Negros Occidental Gov. Eugenio Jose Lacson  said he is okay with the country’s importing 200,000 metric tons of refined sugar but the timing must be right so it does not hurt local farmers. 

“We’re really short so the 200,000 MT is okay, the concern of the planters is the timing,” Lacson said on Tuesday, July 2. 

The imported sugar should not come in when the milling season starts, so there will be a market for locally produced sugar, he said. 

The planters will be okay if their sugar sells at P3,000 per Lkg, he said. 

Meanwhile, the National Federation of Sugarcane Planters (NFSP) and the Panay Federation of Sugarcane Farmers (PanayFed) in a joint statement Tuesday said they are united with the Confederation of Sugar Producers Association (CONFED) in calling for a data-based, transparent and consultative sugar importation plan.

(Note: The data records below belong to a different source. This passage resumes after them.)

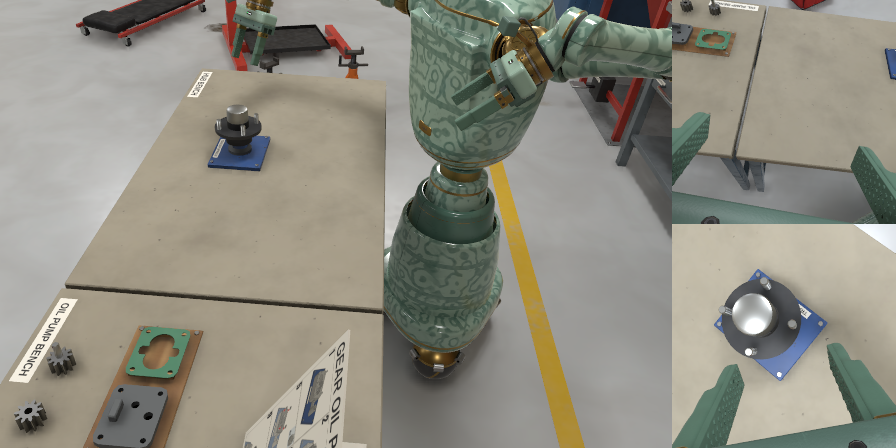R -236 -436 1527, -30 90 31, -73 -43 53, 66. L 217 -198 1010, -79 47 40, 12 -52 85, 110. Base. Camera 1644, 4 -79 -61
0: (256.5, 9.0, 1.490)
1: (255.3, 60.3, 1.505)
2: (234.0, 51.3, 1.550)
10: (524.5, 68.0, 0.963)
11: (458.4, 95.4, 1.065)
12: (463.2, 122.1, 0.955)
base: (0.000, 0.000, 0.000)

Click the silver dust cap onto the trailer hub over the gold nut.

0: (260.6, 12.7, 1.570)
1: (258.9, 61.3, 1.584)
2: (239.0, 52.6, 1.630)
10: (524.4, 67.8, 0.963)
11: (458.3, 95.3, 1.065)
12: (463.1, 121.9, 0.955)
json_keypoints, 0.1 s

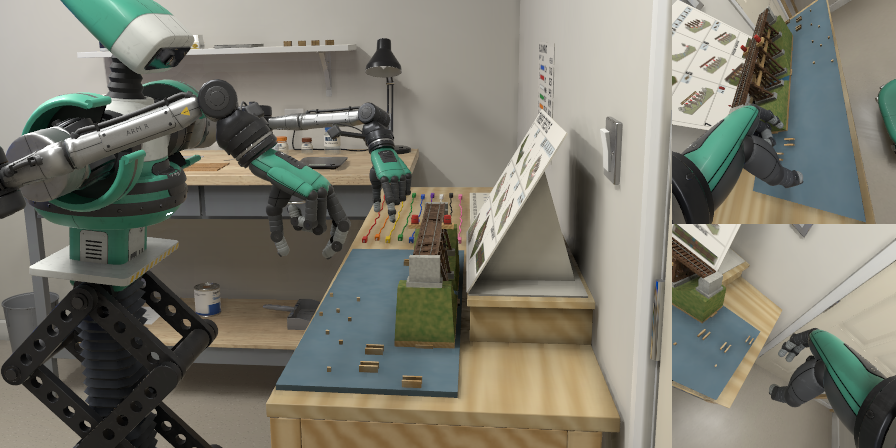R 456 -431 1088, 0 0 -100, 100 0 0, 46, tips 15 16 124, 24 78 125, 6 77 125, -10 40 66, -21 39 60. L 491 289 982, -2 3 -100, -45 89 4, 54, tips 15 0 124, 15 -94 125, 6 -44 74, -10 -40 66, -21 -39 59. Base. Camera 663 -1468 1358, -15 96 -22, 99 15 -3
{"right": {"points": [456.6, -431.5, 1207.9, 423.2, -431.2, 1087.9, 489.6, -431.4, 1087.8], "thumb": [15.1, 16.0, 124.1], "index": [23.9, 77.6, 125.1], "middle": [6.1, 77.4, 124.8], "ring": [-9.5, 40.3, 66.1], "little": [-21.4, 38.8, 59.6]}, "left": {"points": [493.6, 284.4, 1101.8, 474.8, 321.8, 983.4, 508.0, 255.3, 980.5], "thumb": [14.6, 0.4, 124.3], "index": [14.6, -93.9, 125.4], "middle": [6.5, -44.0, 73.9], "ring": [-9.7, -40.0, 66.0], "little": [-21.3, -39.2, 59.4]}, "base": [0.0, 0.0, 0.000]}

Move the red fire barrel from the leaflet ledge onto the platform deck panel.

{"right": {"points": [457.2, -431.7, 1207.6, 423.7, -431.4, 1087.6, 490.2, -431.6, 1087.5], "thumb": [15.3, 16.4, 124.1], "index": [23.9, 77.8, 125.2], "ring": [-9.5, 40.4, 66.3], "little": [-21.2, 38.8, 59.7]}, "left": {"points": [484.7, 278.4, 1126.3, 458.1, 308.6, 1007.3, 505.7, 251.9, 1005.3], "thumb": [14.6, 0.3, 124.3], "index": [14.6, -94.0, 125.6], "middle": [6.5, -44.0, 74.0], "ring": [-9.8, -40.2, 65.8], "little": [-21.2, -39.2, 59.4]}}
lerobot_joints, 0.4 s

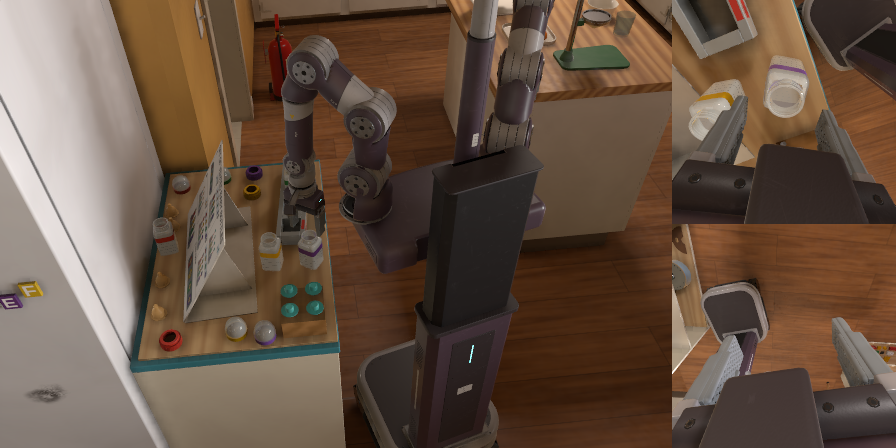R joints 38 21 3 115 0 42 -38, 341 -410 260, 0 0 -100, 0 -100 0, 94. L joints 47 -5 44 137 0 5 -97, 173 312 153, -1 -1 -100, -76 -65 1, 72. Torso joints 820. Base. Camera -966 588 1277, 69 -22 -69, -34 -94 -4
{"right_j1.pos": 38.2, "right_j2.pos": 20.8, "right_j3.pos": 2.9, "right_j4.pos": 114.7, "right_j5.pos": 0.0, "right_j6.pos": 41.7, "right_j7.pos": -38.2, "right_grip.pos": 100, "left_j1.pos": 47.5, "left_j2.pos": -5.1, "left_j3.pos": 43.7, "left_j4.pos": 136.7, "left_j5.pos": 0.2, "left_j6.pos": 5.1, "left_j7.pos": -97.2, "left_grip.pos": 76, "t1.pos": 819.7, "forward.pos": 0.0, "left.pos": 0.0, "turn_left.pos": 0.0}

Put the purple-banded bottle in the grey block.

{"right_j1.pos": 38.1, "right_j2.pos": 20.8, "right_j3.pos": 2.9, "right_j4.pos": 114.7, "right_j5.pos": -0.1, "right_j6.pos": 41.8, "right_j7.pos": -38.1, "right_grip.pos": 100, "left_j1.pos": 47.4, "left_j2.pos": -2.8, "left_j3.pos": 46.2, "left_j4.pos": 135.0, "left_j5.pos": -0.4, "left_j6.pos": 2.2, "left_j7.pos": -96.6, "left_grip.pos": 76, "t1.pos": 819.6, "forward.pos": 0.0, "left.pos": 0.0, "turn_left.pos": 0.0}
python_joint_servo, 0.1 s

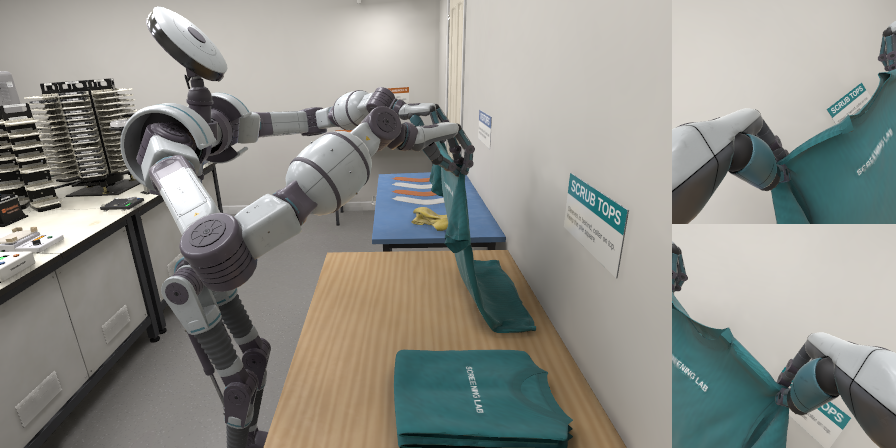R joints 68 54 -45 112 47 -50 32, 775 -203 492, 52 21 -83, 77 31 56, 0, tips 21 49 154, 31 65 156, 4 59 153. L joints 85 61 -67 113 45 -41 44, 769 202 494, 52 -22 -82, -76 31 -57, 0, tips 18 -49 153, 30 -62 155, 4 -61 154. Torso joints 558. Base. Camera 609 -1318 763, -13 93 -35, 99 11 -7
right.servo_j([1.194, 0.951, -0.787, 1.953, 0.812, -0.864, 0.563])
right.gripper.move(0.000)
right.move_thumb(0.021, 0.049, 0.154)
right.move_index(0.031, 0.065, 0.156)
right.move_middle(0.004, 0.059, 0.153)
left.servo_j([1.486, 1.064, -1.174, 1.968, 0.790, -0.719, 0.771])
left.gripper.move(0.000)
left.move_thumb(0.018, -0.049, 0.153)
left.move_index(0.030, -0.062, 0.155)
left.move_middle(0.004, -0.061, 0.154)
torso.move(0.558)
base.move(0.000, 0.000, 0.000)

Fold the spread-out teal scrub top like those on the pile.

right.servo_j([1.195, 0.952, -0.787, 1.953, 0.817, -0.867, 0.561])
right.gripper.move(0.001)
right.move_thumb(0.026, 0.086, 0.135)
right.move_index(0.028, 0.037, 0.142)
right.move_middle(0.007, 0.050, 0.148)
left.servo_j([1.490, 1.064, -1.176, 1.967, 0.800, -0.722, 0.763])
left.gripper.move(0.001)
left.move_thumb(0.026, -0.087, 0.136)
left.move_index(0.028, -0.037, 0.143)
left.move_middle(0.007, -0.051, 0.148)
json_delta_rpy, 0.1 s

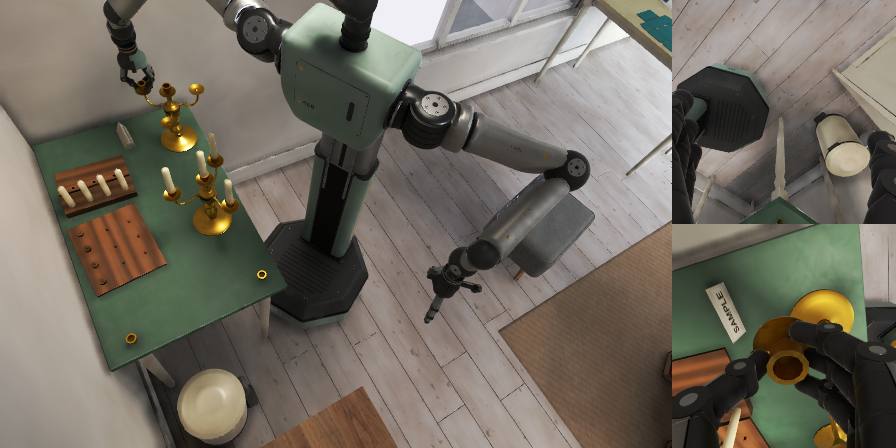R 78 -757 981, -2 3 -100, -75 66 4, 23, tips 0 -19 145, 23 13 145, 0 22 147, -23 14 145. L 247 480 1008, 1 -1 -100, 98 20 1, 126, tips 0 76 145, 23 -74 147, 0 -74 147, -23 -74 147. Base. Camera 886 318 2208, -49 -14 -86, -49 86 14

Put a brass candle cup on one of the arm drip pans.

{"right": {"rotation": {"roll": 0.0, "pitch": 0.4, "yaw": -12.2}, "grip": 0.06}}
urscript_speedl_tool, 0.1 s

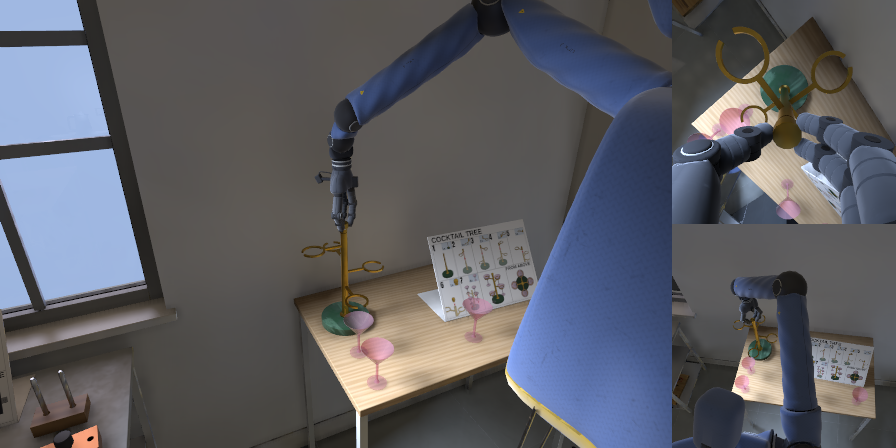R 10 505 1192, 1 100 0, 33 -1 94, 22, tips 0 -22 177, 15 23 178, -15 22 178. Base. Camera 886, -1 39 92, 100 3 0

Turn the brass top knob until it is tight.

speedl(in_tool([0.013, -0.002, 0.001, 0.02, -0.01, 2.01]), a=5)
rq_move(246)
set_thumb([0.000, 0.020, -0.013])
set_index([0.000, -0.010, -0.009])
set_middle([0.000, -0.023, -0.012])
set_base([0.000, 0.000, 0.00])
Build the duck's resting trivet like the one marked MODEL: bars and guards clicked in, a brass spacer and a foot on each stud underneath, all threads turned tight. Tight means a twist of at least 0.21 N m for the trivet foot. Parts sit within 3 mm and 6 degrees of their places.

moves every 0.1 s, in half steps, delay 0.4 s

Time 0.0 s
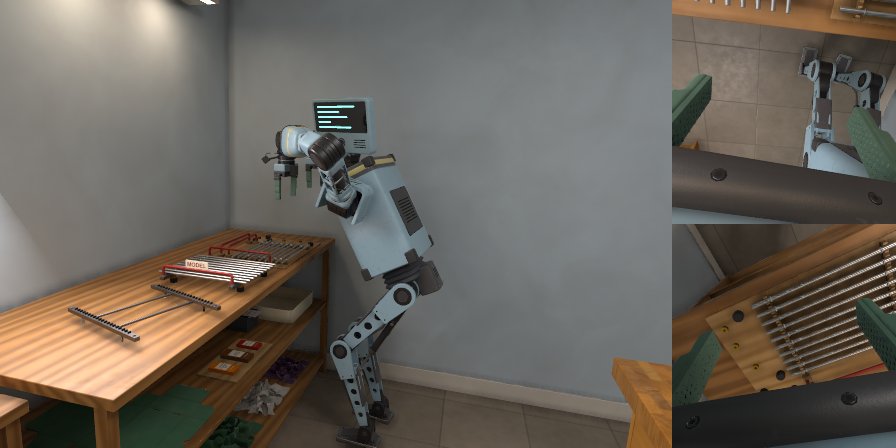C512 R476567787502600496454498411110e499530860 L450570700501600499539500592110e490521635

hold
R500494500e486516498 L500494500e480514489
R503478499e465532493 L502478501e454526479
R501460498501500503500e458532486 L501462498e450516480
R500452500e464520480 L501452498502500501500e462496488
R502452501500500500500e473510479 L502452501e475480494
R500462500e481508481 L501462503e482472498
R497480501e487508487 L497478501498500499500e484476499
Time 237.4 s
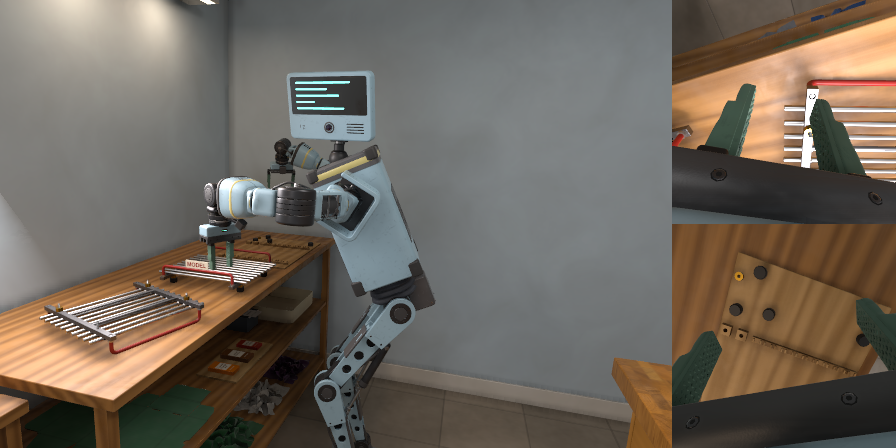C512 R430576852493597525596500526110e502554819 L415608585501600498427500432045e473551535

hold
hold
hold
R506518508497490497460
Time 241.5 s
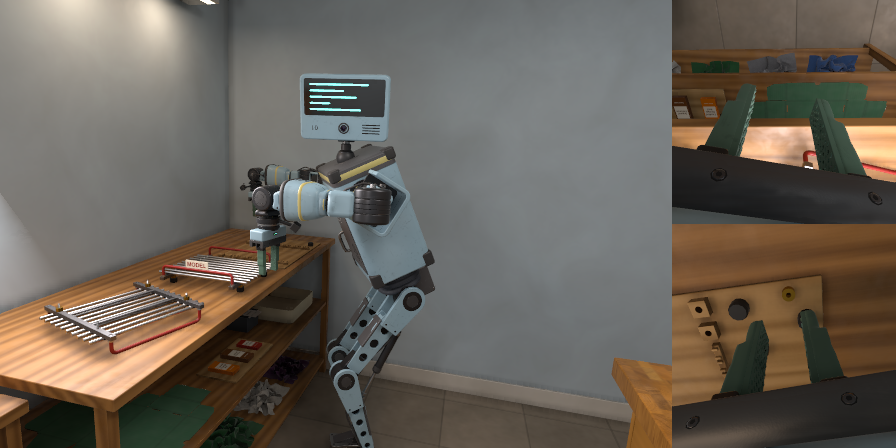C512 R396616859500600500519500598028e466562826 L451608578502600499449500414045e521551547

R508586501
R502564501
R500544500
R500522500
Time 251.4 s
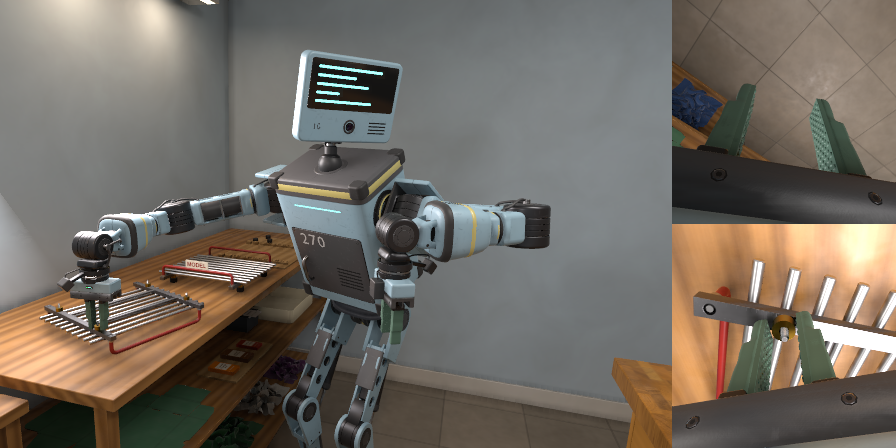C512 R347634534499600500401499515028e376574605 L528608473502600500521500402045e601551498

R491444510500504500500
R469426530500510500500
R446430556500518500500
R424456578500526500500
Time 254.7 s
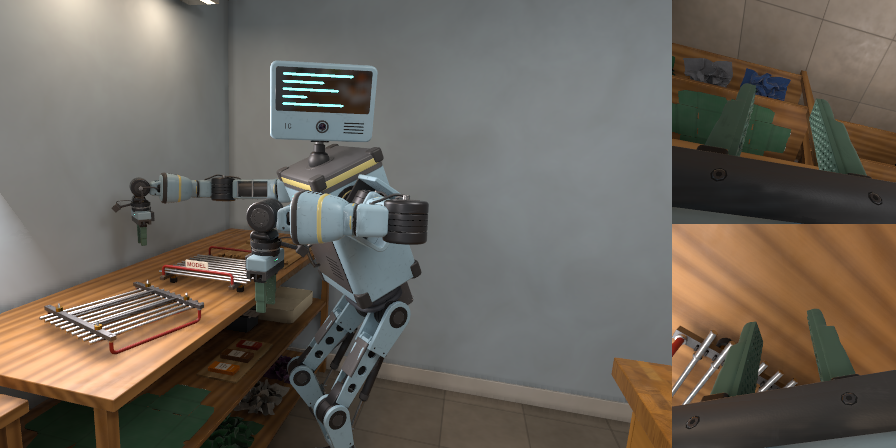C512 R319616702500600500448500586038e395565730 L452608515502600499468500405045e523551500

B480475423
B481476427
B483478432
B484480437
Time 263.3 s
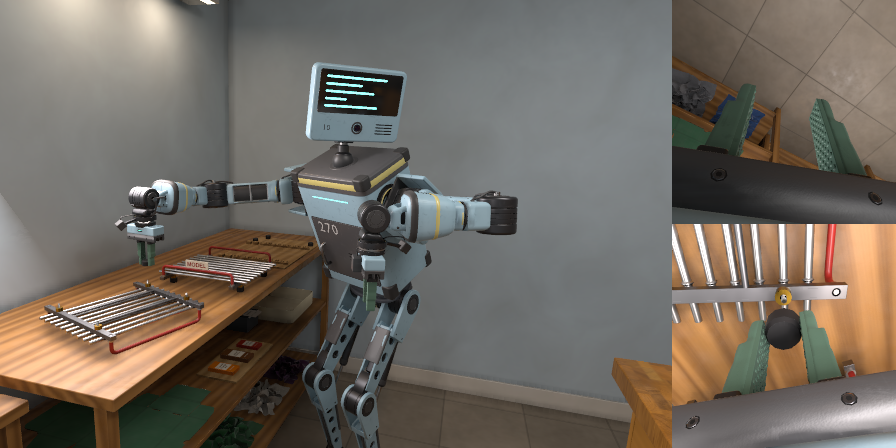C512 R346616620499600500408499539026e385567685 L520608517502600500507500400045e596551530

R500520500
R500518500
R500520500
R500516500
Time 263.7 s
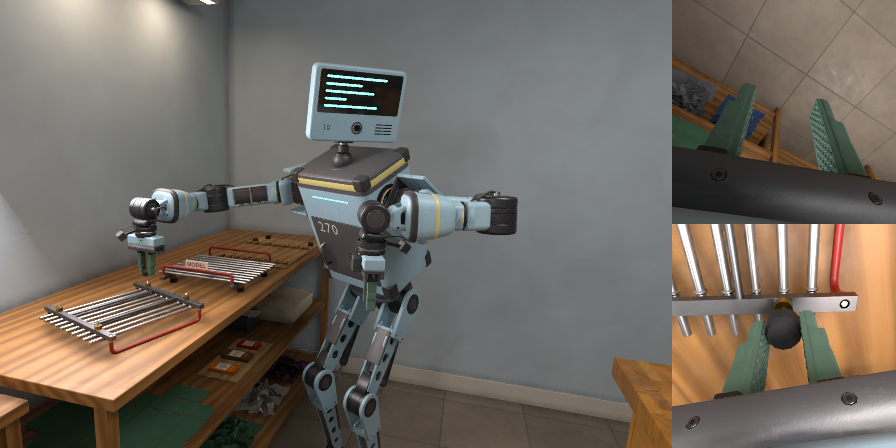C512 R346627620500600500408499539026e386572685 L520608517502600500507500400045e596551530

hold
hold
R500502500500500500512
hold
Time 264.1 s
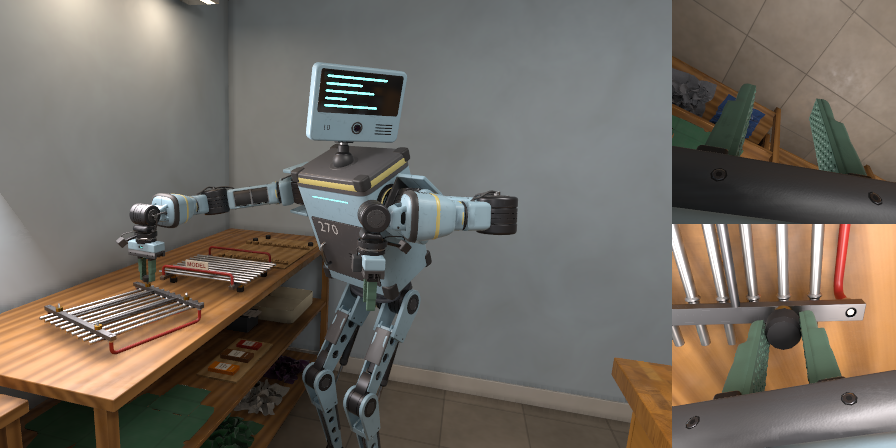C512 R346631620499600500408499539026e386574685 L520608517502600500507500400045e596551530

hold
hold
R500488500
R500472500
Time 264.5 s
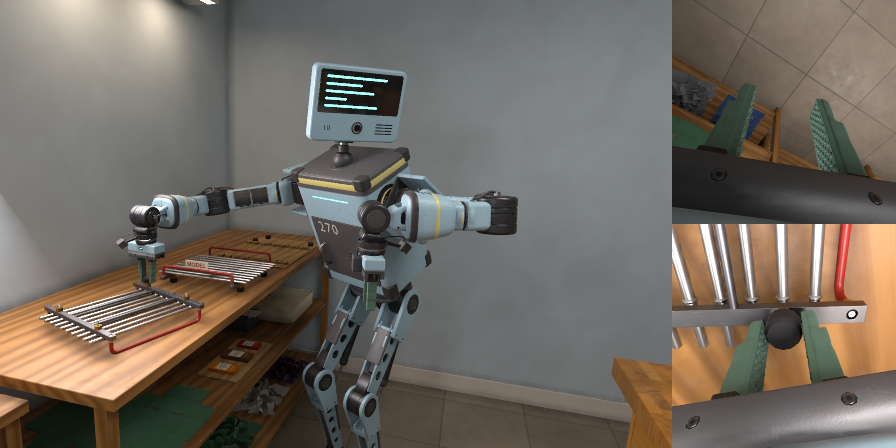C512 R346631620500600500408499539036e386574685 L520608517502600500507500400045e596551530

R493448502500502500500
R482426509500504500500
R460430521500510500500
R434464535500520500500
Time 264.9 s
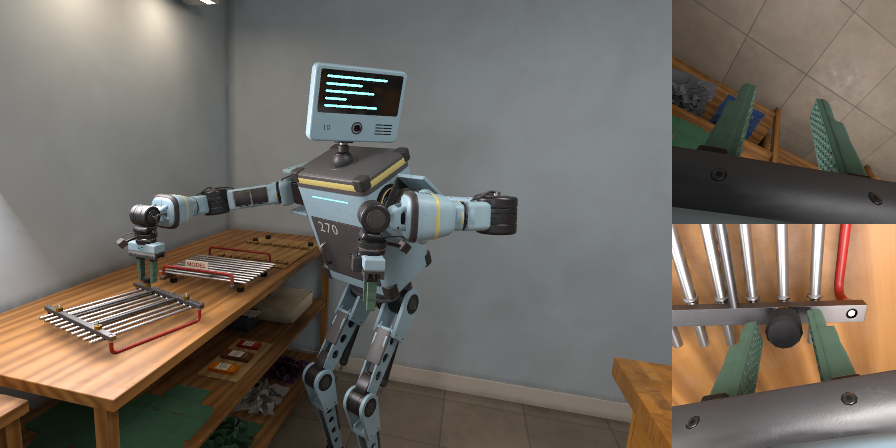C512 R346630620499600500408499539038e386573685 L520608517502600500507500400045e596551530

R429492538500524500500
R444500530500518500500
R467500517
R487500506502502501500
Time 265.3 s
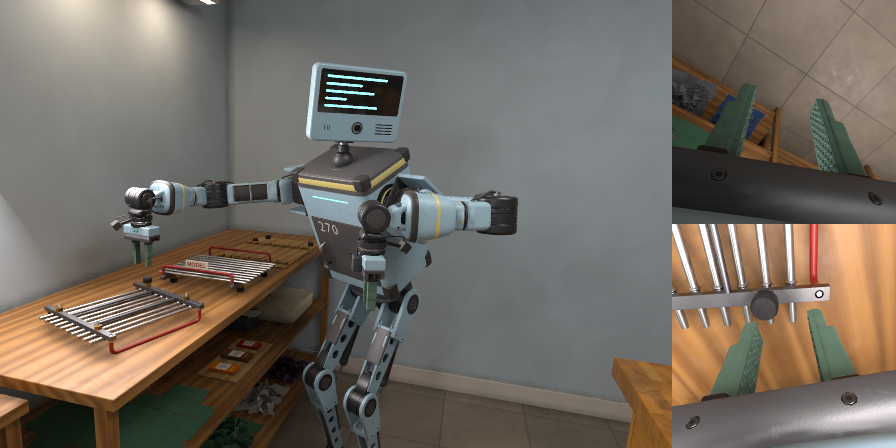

NFSP president Enrique D. Rojas and PanayFed president Danilo A. Abelita issued the statement amid the recent announcement of government’s plan to import 200,000 metric tons of refined sugar to arrive by September. 

They also debunked malicious insinuations that the Sugar Council, composed of CONFED, NFSP and PanayFed has disbanded. 

“Our united commitment in the Sugar Council remains strong in advocating for the welfare of the majority of sugarcane farmers in the country,” Rojas and Abelita said. 

Last week, Agriculture Secretary Francisco Tiu Laurel, Jr. announced that the government plans to authorize the importation of 200,000 MT of refined sugar to arrive by September, which is traditionally the start of the milling season, they said. 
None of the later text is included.